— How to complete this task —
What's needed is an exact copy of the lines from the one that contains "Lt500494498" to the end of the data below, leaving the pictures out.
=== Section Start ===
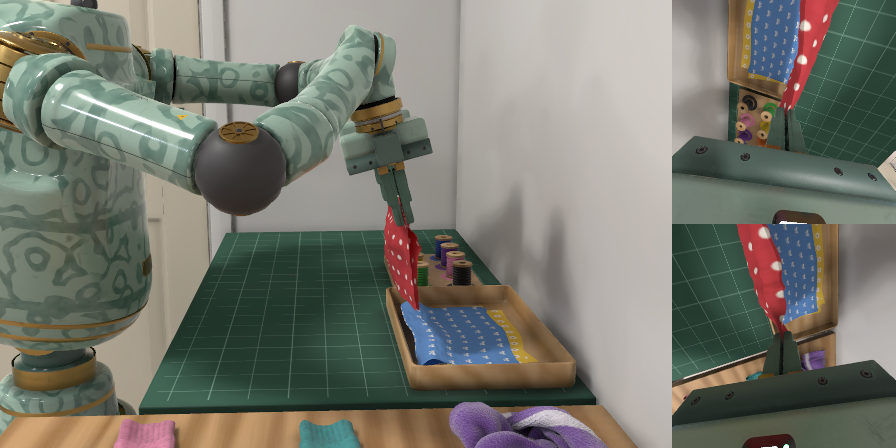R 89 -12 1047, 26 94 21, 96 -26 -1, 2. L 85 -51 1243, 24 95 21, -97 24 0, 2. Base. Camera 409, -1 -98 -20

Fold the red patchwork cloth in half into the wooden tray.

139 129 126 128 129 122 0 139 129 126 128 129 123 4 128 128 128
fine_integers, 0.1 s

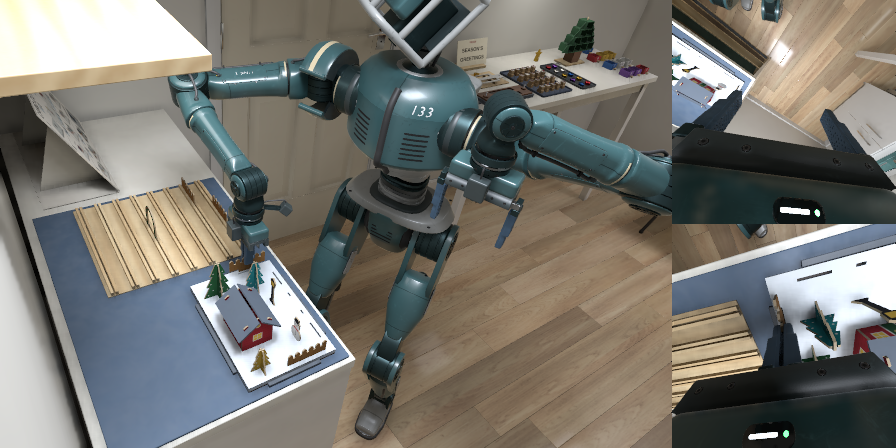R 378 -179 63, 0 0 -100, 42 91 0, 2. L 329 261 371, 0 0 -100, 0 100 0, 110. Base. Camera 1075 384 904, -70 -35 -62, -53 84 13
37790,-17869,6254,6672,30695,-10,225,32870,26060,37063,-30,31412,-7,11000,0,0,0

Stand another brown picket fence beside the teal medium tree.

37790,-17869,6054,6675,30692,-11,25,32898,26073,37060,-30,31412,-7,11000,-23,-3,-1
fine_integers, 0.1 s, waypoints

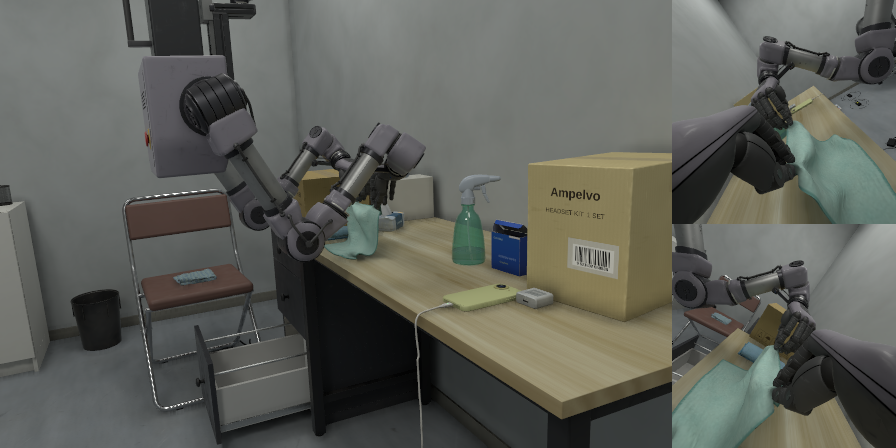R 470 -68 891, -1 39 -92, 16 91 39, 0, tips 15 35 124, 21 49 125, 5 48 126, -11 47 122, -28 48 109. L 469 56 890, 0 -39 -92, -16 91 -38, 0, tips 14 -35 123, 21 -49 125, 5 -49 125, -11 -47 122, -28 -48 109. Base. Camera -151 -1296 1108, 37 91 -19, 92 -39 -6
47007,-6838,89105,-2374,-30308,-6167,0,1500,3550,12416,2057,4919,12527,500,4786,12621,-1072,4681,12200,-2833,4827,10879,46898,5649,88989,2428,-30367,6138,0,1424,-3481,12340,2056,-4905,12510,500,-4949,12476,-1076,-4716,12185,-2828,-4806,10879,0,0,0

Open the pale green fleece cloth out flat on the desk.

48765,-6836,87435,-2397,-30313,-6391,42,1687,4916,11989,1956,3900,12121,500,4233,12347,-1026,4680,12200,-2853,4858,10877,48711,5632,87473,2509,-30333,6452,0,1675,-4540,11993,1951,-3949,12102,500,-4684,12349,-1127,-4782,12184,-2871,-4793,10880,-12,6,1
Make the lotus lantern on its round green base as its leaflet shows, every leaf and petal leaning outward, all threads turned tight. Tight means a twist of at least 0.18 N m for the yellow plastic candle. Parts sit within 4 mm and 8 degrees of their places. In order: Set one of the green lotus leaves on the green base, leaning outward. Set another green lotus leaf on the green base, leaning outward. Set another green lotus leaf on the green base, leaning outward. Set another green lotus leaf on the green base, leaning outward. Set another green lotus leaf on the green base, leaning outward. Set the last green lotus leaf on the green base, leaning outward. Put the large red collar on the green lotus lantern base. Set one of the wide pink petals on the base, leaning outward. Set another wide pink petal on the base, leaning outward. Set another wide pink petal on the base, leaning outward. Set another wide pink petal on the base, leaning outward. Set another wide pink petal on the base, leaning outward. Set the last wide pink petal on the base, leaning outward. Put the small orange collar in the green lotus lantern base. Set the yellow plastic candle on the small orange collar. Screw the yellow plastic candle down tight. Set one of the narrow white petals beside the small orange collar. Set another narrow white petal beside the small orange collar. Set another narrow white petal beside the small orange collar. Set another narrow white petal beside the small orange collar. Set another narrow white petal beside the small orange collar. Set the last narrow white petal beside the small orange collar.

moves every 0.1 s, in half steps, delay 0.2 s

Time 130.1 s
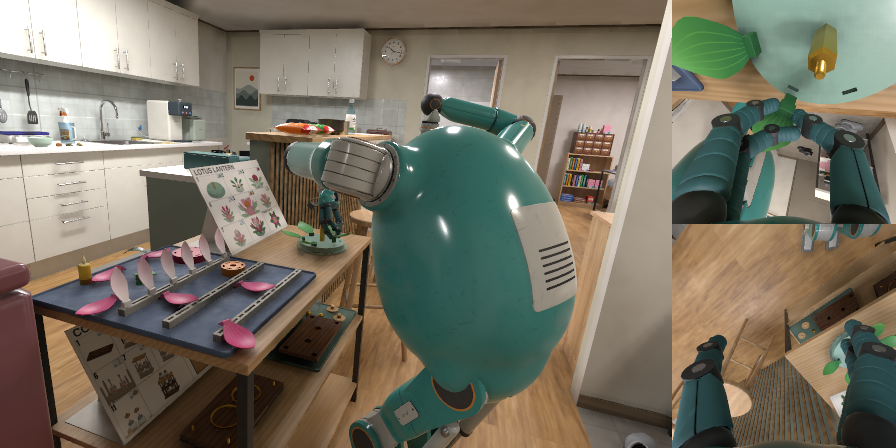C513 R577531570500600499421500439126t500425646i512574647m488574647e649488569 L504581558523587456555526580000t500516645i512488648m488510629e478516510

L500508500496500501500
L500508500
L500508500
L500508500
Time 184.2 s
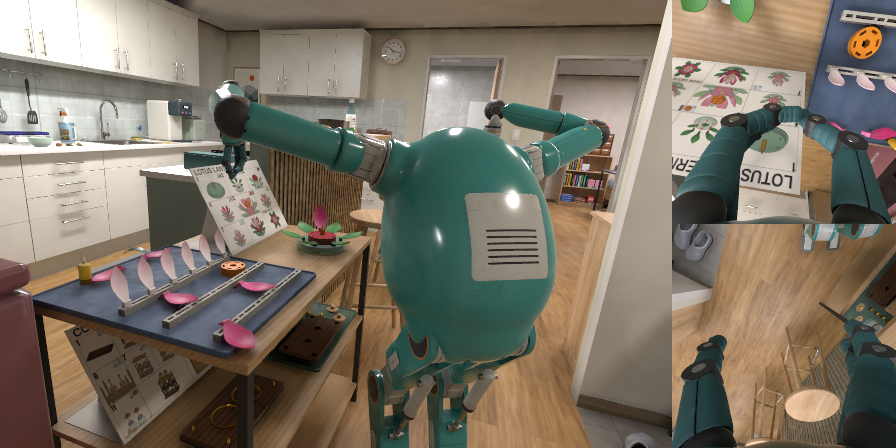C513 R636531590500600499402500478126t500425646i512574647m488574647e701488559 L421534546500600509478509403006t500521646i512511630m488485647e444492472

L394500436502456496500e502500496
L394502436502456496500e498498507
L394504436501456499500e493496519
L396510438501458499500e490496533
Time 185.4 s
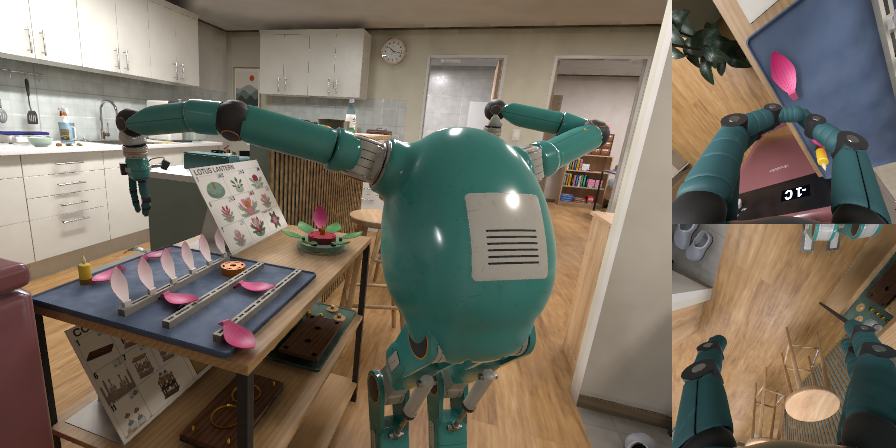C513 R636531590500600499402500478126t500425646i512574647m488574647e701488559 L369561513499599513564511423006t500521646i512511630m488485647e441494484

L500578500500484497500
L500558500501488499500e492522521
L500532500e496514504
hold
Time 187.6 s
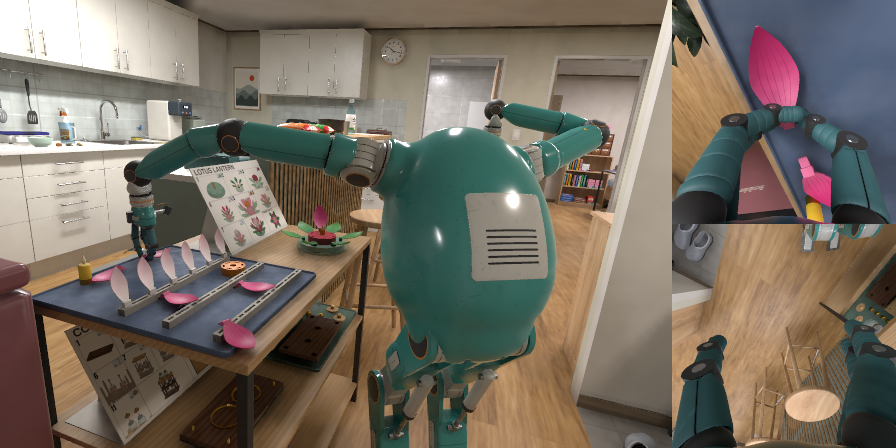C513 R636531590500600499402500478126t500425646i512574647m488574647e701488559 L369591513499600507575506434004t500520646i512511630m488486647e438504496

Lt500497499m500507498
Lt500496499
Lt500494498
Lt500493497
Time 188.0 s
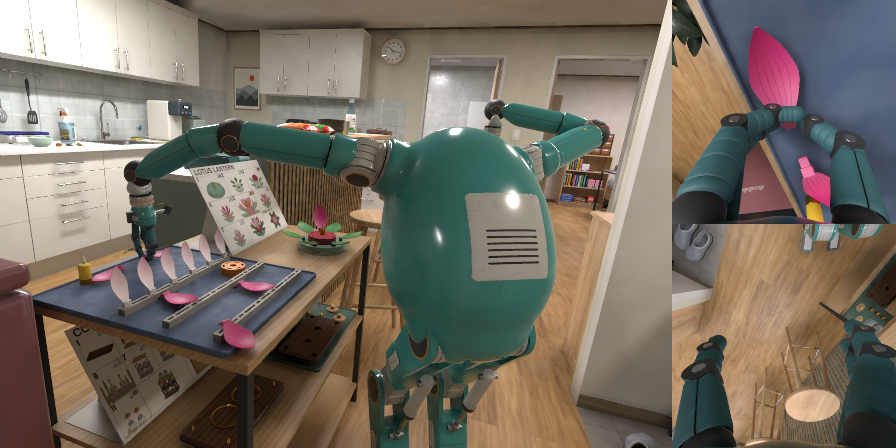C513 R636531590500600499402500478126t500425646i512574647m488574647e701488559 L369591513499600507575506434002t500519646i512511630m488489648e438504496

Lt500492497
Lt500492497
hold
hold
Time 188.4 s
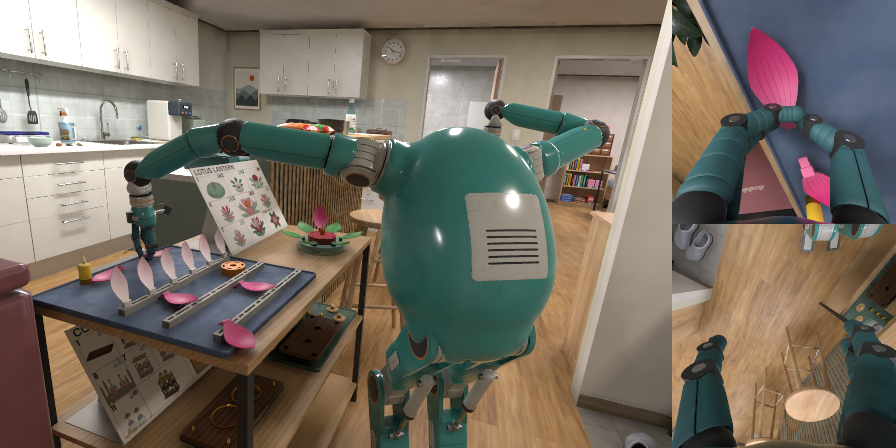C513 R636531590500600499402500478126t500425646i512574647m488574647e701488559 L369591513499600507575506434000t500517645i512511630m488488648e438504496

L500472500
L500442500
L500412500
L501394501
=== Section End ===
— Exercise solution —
Lt500494498
Lt500493497
Time 188.0 s
C513 R636531590500600499402500478126t500425646i512574647m488574647e701488559 L369591513499600507575506434002t500519646i512511630m488489648e438504496

Lt500492497
Lt500492497
hold
hold
Time 188.4 s
C513 R636531590500600499402500478126t500425646i512574647m488574647e701488559 L369591513499600507575506434000t500517645i512511630m488488648e438504496

L500472500
L500442500
L500412500
L501394501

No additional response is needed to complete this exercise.